The Precious Radio Spectrum


IEEE Spectrum Magazine, Sept. 2001


 As a youth reading about the history of radio propagation, I always liked the idea of the “ether”.  It was comforting to imagine that there was some mysterious substance throughout space that supported radio wave propagation.  I would watch the water ripple when I threw a rock into a pond, and I would have some understanding of how it must be with this substance they called the ether.  I had a hard time getting used to the fact that radio signals propagate through empty space.  What a miracle it is that we can speak and send signals through nothingness!

As I write, I’m looking out a window at the blue sky above and thinking about what a lot of empty space there is.  Surely there is enough for everyone.  I sometimes imagine how Marconi must have felt when his coherer detected the first pulses from the spark transmitter across the hill.  The possibilities were infinite; a whole new universe had been opened for mankind.

Immediately following Marconi’s experiments there was a decade at the beginning of the last century when any amateur could build a spark transmitter and get on the air, blasting radiation across the whole radio frequency band.  In 1911 there were an estimated 10,000 radio amateurs in the country and thousands of stations on the air.  But the end of that radio anarchy was precipitated the night of April 14th, 1912 when the Titanic sunk.  Hundreds of lives were saved because the sister ship Carpathia received the radioed SOS from the sinking Titanic.  On the other hand, hundreds of lives were lost because the radio operator in the nearest ship, the Californian, had gone to bed.  Within a month, a bill was introduced into the US Congress to regulate the use of the radio frequency spectrum.  Maybe, after all, there wasn’t enough for everyone.
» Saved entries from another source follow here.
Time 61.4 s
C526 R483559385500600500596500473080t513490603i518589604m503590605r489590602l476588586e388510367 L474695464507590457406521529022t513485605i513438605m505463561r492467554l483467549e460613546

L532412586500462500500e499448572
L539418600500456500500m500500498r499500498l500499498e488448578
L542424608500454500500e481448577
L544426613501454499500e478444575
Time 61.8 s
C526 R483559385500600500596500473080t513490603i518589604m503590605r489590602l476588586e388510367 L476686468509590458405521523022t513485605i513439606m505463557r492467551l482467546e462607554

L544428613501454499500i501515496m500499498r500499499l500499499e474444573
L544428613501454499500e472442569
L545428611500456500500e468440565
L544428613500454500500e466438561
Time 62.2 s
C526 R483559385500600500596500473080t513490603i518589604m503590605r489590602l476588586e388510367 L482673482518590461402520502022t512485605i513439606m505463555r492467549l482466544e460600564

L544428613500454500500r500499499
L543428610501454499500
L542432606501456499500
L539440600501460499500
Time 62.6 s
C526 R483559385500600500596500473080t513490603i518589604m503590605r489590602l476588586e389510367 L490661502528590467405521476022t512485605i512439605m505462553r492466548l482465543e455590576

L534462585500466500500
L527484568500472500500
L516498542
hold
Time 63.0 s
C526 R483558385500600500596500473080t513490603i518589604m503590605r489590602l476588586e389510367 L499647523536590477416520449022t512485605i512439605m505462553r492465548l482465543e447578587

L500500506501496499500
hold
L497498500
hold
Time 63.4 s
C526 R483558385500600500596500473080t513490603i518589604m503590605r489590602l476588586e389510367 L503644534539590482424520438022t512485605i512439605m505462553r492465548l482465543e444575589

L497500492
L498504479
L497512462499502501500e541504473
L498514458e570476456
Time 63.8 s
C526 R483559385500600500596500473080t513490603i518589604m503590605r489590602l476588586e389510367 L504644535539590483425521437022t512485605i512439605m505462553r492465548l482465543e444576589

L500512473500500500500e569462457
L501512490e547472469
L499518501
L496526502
Now I’m still looking at that blue sky above and thinking how full it must be of radio waves.  If we could see those waves, like some kind of laser show, then the sky would be brilliantly lit with a rainbow of bright colors.  It seems as if in that vastness of space there is almost no capacity left, and what little there is has become extraordinarily precious.

Last year when the European nations auctioned off the spectrum for the third generation wireless (3G) spectrum, the auctions brought about $190B.  The governments exulted in having raised such incredible amounts, but the carriers who bid these prices were saddled with huge debts.  In the UK the companies who bought the 3G spectrum paid enough money to have put a fiber into every home in the country  -- and all they got was the right to use this spectrum.  Which would you rather have – a broadband fiber into your home or a tax on the use of wireless devices?  Such was the bizarre consequence of the auction rules, the 3G hype, and the market bubble that preceded the auctions.

Meanwhile, engineers have been designing more efficient methods for the wireless transmission of information.  New algorithms for signal processing and the inevitable progress in electronics dictated by Moore’s Law have opened up the possibility of orders of magnitude improvement in efficiency.  Some people are even saying that the wireless capacity is actually infinite, and that there is no reason for regulation at all.

Among the new technologies are adaptive antennas and the concept of space-to-space transmission, where only a narrow corridor of that empty space is occupied.  Then there is the array processing of multipath signals, where all of the echoes of all the signals present are collected and optimally disentangled in space and time.  Another technique uses successive interference cancellation, detecting and then subtracting out potentially interfering signals.

While all of these signal processing algorithms promise much greater utilization of the radio spectrum, probably the most revolutionary concept is packet relay, in which each wireless device cooperatively forwards packets received from its neighbors toward their intended destinations.  Much research has been done on these so-called ad hoc networks.  Interestingly, such networks scale to infinite capacity; as the density of devices increases, each device lowers its transmitted power accordingly.  While 3G moves ponderously forward, a quiet revolution is happening around IEEE 802.11, the wireless packet standard.

But all this technology is theory, not practice.  In practice the spectrum is full of legacy devices, blasting energy in the old ways over spectrum bought and owned by watchful tenants.  After paying billions for the right to use a small slice of spectrum, owners are unlikely to embrace new invaders with non-standard formats.  The problem with spectrum is that we gave most of it away and then sold the rest.

So is wireless capacity extremely limited and expensive, or is it infinite and free?  And how do we get from here to there?